Its once promising radiotherapy candidate, omburtamab, for the treatment of neuroblastoma – a rare cancer that affects children – was shelved by the U.S. Food and Drug Administration (FDA) who questioned the therapy’s effectiveness. As a result, Y-mAbs Therapeutics went on to downsize by 35%, in a bid to reprioritize its pipeline and rethink its financial strategy in January.
Halting pipeline development
Four months into the year, over 50 biopharmas sacked 1000s of employees, implying that, maybe the sector has not fully recovered from the plummet in the initial public offering (IPO) market by 79% in 2022.
Global biopharma Biogen was among them. Having made redundant nearly 900 workers last year, the company revealed further cuts this year as a means to restructure its business plans.
The layoffs come after the FDA-approved Alzheimer’s drug Aduhelm was dubbed a commercial flop due to its questionable efficacy that made insurers wary of covering the drug.
Meanwhile, global healthcare company Grifols is laying off 8% of its workforce, according to an announcement in February. The Spanish plasma-based medicine company is letting go of more than 2,000 members of its company as it attempts to cut debt.
Moreover, companies like Massachusetts-based Greenlight Biosciences, and Oncorus and Freeline Therapeutics in the U.K., have all decided to shrink their workforces. Greenlight Biosciences and Oncorus are seeing off 96 and 55 employees respectively, with the latter bidding adieu to the CEO and COO as it is hit by bankruptcy. And Freeline Therapeutics will bring its headcount to 65 employees after shedding 30% of its workforce while it pauses the development of its candidate for Fabry disease, a rare neurological condition.

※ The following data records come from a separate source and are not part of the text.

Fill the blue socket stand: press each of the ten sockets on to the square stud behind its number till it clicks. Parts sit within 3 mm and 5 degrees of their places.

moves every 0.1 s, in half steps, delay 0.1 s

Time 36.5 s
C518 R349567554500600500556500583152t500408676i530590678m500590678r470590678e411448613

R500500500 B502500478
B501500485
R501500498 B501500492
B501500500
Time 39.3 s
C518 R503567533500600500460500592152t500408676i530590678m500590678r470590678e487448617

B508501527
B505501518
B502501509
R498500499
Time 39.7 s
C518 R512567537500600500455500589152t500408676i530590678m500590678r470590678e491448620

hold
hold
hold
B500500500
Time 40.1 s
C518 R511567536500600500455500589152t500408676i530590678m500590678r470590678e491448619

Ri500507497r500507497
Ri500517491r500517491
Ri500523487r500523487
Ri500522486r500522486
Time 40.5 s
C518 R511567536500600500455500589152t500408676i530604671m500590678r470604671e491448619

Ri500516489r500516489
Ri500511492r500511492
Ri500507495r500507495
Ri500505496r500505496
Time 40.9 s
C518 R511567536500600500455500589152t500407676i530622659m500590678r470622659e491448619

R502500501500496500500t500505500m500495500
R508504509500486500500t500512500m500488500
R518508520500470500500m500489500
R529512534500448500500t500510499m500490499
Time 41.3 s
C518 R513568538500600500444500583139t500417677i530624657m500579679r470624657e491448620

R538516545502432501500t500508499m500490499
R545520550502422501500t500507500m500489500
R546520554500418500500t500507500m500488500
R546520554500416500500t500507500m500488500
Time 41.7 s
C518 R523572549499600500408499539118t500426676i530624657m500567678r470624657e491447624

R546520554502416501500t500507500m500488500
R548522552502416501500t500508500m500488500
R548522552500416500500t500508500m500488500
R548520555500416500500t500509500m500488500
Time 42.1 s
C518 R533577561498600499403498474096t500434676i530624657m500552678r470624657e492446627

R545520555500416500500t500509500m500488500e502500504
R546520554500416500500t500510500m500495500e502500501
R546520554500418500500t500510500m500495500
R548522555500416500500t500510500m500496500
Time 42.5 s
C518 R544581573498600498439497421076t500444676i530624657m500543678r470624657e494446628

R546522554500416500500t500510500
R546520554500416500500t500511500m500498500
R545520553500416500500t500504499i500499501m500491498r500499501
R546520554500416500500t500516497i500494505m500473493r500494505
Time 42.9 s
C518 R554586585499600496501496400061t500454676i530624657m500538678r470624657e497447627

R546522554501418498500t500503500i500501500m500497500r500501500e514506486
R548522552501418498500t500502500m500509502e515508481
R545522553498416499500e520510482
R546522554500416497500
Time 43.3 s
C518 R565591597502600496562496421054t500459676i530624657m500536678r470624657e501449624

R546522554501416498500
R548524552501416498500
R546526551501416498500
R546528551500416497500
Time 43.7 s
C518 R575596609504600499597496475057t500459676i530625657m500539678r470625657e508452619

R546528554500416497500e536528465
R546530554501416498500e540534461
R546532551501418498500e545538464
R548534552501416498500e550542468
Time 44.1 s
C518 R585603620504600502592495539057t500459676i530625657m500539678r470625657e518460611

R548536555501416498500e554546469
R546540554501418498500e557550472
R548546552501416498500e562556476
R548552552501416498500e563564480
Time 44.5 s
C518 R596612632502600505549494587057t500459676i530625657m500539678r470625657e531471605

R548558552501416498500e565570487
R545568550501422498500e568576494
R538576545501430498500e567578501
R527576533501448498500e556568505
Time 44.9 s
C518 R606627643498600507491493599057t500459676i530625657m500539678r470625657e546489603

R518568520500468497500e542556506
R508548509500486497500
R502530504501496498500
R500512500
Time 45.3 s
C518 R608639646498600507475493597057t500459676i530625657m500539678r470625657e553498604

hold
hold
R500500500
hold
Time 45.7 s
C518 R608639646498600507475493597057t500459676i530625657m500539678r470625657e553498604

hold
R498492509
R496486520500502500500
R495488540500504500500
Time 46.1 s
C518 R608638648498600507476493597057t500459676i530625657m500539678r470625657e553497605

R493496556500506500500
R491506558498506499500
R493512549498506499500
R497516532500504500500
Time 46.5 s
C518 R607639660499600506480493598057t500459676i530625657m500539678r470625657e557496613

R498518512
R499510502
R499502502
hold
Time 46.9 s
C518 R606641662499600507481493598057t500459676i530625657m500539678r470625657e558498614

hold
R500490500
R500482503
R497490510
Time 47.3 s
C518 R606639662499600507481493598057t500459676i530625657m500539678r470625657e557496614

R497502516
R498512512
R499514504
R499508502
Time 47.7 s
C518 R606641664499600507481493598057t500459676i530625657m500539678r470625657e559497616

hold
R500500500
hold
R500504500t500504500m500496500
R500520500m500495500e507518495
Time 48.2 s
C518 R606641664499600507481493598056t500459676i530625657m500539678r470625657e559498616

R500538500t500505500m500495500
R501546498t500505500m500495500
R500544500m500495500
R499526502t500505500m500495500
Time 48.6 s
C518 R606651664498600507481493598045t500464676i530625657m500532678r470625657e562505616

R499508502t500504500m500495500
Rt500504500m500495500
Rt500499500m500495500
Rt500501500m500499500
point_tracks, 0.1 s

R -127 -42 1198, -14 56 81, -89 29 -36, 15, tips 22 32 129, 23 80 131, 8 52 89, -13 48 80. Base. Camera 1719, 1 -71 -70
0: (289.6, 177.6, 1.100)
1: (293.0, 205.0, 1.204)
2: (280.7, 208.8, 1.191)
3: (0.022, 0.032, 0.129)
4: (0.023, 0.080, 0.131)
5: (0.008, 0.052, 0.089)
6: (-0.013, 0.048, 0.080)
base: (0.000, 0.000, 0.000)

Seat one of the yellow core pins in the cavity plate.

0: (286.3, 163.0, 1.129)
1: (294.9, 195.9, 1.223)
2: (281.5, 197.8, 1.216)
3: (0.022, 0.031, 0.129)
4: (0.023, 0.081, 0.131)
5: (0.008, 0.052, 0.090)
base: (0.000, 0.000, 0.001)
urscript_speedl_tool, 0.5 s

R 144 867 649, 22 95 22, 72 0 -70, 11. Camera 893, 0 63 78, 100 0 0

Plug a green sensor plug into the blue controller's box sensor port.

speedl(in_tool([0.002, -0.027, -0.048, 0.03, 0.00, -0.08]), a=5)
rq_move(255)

Can innovation combat biotech layoffs?
As layoffs presently plague the biotech industry, Varshney expressed that these are difficult times.
“The incredible innovation we’ve seen in new therapies such as ADCs, immuno, cell, and mRNA will definitely suffer. Novel approaches are increasingly incubated in startups with solid science. 63% of all new molecular entities in 2018 came from smaller biopharma firms, compared with just 31% in 2009. Not to mention that academia is under its own set of pressures; they can’t pick up the slack. So, as the biotech startup ecosystem goes, in a way, so does our hope for patients with unmet needs,” said Varshney.
However, innovation is key, according to Varshney.
“I’m a strong believer in innovation. I think we have to innovate our way out of the current equation that puts intense demand on capital for biotechs to bring their science to market,” said Varshney, who believes that leveraging the potential of artificial intelligence (AI) in drug discovery can not only speed up the process but also cut costs.
Varshney’s company VeriSIM Life is focused on disrupting the high cost of drug development by replacing laborious physical experimentation with AI-driven computer-based experimentation, making it faster and less expensive, which could be significant in mitigating an economic crisis.
While the irony of making use of AI to battle job losses exists, as nearly 4,000 job losses last month have been linked to the technology, Varshney’s point on AI making the hunt for drugs cheaper, thereby preserving capital – a concern for many biotechs – could be valid.
As one of the most recent companies succumbing to the trend is U.S.-based cancer therapy company Molecular Templates, which is set to can 44% of its employees following downsizing by more than 50% earlier this year, the future of the sector remains uncertain. But although things seem to be up in the air at present, Varshney’s outlook on innovation could be something to think about as the industry navigates a murky economic ecosystem.